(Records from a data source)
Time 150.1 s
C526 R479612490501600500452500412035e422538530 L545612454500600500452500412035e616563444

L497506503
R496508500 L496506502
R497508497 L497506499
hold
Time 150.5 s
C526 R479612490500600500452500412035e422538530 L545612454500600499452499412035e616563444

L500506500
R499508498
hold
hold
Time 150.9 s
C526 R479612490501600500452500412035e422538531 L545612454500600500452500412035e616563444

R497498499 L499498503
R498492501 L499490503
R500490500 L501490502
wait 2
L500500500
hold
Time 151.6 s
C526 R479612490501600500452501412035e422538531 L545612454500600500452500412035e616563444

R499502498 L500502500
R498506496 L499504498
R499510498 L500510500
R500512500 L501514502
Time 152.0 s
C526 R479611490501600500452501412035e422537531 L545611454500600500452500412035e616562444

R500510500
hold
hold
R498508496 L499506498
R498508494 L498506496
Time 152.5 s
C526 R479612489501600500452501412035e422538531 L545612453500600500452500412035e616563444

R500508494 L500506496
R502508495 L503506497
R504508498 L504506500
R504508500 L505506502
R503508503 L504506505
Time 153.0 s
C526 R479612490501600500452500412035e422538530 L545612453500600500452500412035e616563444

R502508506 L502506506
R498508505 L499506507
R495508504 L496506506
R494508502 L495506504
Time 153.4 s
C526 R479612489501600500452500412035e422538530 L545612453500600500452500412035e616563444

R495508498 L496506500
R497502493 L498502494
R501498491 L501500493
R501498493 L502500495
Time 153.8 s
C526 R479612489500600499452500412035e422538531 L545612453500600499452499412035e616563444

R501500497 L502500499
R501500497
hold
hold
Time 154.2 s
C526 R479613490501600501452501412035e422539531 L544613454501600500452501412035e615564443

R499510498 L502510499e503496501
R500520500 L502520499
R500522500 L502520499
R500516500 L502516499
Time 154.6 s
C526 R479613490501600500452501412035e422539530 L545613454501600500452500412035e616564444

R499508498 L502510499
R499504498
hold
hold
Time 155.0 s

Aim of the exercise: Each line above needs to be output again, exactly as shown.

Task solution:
Time 150.1 s
C526 R479612490501600500452500412035e422538530 L545612454500600500452500412035e616563444

L497506503
R496508500 L496506502
R497508497 L497506499
hold
Time 150.5 s
C526 R479612490500600500452500412035e422538530 L545612454500600499452499412035e616563444

L500506500
R499508498
hold
hold
Time 150.9 s
C526 R479612490501600500452500412035e422538531 L545612454500600500452500412035e616563444

R497498499 L499498503
R498492501 L499490503
R500490500 L501490502
wait 2
L500500500
hold
Time 151.6 s
C526 R479612490501600500452501412035e422538531 L545612454500600500452500412035e616563444

R499502498 L500502500
R498506496 L499504498
R499510498 L500510500
R500512500 L501514502
Time 152.0 s
C526 R479611490501600500452501412035e422537531 L545611454500600500452500412035e616562444

R500510500
hold
hold
R498508496 L499506498
R498508494 L498506496
Time 152.5 s
C526 R479612489501600500452501412035e422538531 L545612453500600500452500412035e616563444

R500508494 L500506496
R502508495 L503506497
R504508498 L504506500
R504508500 L505506502
R503508503 L504506505
Time 153.0 s
C526 R479612490501600500452500412035e422538530 L545612453500600500452500412035e616563444

R502508506 L502506506
R498508505 L499506507
R495508504 L496506506
R494508502 L495506504
Time 153.4 s
C526 R479612489501600500452500412035e422538530 L545612453500600500452500412035e616563444

R495508498 L496506500
R497502493 L498502494
R501498491 L501500493
R501498493 L502500495
Time 153.8 s
C526 R479612489500600499452500412035e422538531 L545612453500600499452499412035e616563444

R501500497 L502500499
R501500497
hold
hold
Time 154.2 s
C526 R479613490501600501452501412035e422539531 L544613454501600500452501412035e615564443

R499510498 L502510499e503496501
R500520500 L502520499
R500522500 L502520499
R500516500 L502516499
Time 154.6 s
C526 R479613490501600500452501412035e422539530 L545613454501600500452500412035e616564444

R499508498 L502510499
R499504498
hold
hold
Time 155.0 s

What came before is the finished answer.